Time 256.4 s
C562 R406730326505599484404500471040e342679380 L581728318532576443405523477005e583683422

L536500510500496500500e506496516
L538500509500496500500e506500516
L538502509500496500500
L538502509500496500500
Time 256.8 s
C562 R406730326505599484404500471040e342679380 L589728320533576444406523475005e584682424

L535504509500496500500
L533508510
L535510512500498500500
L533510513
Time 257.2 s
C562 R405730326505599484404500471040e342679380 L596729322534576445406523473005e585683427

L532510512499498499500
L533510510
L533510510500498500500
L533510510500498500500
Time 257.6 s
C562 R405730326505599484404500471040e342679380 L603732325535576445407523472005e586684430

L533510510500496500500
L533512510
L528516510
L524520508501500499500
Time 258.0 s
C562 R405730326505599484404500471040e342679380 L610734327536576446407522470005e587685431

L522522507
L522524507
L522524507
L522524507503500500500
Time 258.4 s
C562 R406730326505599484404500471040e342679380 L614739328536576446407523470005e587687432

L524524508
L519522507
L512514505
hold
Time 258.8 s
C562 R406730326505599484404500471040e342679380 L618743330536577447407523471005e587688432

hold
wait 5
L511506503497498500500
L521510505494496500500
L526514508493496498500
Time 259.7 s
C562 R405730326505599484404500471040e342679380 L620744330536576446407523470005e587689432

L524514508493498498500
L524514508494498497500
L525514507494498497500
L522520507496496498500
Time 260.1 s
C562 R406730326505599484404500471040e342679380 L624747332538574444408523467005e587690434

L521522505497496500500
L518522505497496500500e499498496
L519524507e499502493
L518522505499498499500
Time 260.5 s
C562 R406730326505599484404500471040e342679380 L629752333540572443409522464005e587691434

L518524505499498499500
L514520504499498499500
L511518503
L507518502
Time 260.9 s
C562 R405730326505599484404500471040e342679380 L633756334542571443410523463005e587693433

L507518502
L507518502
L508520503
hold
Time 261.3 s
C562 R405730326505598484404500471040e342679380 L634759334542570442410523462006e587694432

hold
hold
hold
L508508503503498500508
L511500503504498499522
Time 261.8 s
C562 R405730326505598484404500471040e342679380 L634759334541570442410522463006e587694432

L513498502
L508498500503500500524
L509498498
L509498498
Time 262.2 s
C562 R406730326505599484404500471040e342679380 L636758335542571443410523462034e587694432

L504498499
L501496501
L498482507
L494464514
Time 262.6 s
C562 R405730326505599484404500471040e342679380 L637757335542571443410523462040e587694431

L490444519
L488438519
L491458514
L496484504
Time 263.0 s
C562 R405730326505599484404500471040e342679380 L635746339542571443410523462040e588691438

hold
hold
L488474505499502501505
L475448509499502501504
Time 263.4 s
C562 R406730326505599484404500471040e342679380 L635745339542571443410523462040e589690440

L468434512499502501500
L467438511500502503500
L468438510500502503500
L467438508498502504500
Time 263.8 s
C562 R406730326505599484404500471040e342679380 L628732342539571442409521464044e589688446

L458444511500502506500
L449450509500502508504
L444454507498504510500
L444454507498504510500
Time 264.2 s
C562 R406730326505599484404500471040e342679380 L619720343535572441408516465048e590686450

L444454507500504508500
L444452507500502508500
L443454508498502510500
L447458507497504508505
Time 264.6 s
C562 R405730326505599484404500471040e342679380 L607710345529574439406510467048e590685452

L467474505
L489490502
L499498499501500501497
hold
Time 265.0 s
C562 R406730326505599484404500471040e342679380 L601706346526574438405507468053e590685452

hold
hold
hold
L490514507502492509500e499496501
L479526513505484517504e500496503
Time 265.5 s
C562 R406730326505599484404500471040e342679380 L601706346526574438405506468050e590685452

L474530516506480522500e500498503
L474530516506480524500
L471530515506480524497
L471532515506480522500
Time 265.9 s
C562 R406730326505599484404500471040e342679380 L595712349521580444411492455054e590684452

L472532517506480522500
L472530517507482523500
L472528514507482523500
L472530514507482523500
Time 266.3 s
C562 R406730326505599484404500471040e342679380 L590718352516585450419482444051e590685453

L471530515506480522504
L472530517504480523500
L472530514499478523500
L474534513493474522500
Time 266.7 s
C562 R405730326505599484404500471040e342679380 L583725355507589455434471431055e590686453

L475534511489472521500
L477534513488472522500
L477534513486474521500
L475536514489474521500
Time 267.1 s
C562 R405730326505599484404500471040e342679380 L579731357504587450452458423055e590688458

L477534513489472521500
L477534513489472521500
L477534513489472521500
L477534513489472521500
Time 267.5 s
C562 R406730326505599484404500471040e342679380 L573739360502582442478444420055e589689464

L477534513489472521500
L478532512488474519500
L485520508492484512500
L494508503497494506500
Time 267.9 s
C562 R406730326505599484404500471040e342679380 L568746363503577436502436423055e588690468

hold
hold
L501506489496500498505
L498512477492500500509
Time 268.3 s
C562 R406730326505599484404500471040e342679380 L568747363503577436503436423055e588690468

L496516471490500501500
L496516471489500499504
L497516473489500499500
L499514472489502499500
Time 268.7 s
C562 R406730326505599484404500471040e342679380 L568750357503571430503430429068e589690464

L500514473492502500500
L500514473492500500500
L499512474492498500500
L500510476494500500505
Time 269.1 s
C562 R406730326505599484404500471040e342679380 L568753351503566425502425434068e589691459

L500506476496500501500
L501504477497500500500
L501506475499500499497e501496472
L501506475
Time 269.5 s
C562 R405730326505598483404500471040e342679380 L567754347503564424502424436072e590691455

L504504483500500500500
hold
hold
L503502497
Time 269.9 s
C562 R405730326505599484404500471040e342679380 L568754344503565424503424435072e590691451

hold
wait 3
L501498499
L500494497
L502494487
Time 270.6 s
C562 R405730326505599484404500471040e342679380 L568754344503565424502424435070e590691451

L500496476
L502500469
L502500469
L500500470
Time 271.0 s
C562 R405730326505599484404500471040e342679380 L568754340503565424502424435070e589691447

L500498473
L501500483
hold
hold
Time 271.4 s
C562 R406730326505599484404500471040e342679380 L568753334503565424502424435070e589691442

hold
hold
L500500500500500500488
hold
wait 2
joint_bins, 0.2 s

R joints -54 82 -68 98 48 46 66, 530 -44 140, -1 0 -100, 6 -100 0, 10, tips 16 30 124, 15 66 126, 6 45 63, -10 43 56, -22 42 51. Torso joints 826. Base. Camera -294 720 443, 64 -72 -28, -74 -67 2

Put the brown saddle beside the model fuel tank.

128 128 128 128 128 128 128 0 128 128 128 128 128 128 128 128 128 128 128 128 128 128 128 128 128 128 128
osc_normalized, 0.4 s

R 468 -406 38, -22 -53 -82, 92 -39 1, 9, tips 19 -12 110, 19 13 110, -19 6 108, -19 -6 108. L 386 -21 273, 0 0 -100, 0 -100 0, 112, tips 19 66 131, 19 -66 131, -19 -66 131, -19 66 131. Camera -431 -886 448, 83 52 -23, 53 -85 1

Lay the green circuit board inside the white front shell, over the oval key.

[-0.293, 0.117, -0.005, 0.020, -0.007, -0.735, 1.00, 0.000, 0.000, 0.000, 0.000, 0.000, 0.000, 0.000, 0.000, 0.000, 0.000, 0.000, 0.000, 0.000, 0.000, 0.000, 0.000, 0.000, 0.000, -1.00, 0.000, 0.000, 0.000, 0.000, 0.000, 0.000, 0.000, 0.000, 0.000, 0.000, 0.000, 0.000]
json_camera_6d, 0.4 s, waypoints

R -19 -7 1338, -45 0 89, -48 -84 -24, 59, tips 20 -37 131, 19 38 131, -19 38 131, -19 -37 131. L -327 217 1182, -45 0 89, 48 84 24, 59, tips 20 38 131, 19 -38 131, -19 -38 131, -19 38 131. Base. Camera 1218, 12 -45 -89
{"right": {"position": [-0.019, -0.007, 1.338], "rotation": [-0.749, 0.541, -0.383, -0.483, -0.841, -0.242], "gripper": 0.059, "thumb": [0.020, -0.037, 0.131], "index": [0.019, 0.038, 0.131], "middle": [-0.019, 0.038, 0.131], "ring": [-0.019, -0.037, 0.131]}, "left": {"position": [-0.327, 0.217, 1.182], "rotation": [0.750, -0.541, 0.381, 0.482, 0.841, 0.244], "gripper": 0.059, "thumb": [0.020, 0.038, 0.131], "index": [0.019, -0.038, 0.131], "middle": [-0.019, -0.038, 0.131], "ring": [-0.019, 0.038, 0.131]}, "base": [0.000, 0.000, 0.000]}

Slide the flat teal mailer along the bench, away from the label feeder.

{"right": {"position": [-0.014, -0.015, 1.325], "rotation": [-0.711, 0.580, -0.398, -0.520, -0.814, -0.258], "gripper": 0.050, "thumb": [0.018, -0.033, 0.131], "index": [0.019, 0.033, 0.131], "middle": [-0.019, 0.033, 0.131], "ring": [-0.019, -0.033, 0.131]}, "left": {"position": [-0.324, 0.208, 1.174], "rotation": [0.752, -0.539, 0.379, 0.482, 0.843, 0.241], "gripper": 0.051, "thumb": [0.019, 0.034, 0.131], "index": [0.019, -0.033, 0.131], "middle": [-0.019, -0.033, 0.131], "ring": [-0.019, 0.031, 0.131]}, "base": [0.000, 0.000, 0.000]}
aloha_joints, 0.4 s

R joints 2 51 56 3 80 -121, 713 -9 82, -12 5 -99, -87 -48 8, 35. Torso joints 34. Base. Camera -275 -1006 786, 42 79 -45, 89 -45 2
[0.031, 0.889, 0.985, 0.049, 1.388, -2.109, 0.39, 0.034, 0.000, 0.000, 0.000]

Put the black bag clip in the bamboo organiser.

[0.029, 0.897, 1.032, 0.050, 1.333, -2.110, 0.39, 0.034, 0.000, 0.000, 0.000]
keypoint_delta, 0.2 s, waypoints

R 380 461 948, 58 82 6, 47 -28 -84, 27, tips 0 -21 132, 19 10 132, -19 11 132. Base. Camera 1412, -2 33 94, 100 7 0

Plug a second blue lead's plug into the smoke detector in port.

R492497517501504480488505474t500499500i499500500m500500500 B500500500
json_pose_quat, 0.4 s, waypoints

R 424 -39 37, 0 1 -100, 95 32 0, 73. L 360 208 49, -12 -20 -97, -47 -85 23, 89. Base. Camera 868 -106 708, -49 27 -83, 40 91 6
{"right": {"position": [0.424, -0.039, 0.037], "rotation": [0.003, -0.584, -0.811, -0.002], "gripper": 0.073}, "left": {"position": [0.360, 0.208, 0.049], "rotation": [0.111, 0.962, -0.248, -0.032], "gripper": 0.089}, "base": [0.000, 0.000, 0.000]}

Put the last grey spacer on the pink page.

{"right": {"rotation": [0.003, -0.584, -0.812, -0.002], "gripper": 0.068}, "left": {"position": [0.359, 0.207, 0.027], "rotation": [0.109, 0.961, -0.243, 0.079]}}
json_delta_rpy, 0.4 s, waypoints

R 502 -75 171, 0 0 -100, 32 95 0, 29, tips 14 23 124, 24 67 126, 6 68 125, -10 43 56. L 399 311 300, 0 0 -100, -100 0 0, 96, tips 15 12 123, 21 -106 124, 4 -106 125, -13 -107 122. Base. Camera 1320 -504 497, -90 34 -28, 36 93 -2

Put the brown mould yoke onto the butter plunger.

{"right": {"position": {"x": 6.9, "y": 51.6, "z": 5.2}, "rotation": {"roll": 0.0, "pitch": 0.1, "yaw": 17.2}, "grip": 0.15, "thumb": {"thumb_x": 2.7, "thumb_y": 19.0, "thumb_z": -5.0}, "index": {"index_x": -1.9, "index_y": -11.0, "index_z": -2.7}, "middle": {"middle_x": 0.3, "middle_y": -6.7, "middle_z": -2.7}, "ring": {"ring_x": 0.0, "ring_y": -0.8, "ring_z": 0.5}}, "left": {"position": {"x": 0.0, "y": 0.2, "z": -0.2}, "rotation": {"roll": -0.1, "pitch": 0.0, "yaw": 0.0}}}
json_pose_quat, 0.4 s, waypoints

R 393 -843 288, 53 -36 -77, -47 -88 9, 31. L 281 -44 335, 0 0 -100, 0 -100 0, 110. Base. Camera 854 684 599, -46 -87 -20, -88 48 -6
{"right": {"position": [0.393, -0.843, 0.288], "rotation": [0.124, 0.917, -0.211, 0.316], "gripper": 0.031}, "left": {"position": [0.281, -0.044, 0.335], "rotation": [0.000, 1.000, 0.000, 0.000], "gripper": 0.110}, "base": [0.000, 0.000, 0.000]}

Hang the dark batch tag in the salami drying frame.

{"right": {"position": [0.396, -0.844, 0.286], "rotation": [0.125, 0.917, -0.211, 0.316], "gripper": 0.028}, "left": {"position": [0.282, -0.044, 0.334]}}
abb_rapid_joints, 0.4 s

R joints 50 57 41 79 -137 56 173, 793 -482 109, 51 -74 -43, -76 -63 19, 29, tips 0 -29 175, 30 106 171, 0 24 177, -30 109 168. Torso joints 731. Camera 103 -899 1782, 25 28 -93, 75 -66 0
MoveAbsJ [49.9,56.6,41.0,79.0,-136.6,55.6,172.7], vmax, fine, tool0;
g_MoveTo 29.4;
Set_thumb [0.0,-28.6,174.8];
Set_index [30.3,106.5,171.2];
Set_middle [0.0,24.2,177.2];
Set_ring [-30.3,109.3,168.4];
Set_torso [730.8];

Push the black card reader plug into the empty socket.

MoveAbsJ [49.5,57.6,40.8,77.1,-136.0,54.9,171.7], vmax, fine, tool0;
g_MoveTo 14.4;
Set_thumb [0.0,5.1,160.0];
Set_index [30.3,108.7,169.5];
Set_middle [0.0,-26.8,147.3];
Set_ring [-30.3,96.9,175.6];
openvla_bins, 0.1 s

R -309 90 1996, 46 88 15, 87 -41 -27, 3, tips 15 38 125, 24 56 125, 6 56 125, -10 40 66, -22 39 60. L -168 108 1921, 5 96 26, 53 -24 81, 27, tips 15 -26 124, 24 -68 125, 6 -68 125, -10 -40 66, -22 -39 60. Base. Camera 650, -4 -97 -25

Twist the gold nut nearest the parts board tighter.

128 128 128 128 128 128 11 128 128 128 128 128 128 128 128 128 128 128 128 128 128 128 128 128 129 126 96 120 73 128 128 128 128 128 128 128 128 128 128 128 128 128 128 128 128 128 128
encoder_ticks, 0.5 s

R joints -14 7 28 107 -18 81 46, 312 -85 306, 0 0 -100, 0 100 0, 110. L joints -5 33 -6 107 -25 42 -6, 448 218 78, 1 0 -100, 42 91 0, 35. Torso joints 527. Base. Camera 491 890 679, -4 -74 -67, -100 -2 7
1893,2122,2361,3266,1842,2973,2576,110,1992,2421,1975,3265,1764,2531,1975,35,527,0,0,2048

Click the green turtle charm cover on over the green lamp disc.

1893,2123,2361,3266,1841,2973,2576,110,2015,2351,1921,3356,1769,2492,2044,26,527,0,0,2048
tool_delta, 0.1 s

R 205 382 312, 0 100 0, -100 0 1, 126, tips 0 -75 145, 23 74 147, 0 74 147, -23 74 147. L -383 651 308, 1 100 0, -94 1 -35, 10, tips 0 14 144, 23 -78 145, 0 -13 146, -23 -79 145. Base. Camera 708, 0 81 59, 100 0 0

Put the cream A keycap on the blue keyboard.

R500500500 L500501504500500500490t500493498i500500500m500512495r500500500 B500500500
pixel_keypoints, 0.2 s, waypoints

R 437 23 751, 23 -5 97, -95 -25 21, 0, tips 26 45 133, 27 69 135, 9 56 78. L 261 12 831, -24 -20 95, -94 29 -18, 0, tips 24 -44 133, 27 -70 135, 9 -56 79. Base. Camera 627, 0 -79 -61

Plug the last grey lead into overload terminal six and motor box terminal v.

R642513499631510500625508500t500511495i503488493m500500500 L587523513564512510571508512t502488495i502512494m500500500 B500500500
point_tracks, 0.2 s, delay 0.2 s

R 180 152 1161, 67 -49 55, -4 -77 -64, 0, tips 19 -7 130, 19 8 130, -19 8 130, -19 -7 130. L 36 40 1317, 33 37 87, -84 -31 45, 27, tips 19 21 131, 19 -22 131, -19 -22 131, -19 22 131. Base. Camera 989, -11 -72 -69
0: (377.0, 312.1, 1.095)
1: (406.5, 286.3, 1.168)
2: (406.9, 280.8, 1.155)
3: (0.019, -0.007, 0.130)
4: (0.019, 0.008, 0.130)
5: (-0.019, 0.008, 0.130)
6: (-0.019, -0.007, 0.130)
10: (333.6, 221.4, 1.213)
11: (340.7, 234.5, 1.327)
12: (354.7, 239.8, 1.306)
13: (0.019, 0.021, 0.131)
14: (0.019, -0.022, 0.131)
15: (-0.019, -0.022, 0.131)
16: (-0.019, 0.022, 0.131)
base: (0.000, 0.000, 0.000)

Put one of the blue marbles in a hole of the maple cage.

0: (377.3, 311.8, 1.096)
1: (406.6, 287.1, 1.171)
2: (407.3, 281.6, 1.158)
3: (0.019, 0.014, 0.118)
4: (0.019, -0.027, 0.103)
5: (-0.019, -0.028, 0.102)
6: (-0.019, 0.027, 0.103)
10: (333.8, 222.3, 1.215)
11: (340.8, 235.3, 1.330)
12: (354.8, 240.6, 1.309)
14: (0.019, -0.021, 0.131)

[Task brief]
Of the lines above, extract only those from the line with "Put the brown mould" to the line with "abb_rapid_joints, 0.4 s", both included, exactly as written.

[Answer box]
Put the brown mould yoke onto the butter plunger.

{"right": {"position": {"x": 6.9, "y": 51.6, "z": 5.2}, "rotation": {"roll": 0.0, "pitch": 0.1, "yaw": 17.2}, "grip": 0.15, "thumb": {"thumb_x": 2.7, "thumb_y": 19.0, "thumb_z": -5.0}, "index": {"index_x": -1.9, "index_y": -11.0, "index_z": -2.7}, "middle": {"middle_x": 0.3, "middle_y": -6.7, "middle_z": -2.7}, "ring": {"ring_x": 0.0, "ring_y": -0.8, "ring_z": 0.5}}, "left": {"position": {"x": 0.0, "y": 0.2, "z": -0.2}, "rotation": {"roll": -0.1, "pitch": 0.0, "yaw": 0.0}}}
json_pose_quat, 0.4 s, waypoints

R 393 -843 288, 53 -36 -77, -47 -88 9, 31. L 281 -44 335, 0 0 -100, 0 -100 0, 110. Base. Camera 854 684 599, -46 -87 -20, -88 48 -6
{"right": {"position": [0.393, -0.843, 0.288], "rotation": [0.124, 0.917, -0.211, 0.316], "gripper": 0.031}, "left": {"position": [0.281, -0.044, 0.335], "rotation": [0.000, 1.000, 0.000, 0.000], "gripper": 0.110}, "base": [0.000, 0.000, 0.000]}

Hang the dark batch tag in the salami drying frame.

{"right": {"position": [0.396, -0.844, 0.286], "rotation": [0.125, 0.917, -0.211, 0.316], "gripper": 0.028}, "left": {"position": [0.282, -0.044, 0.334]}}
abb_rapid_joints, 0.4 s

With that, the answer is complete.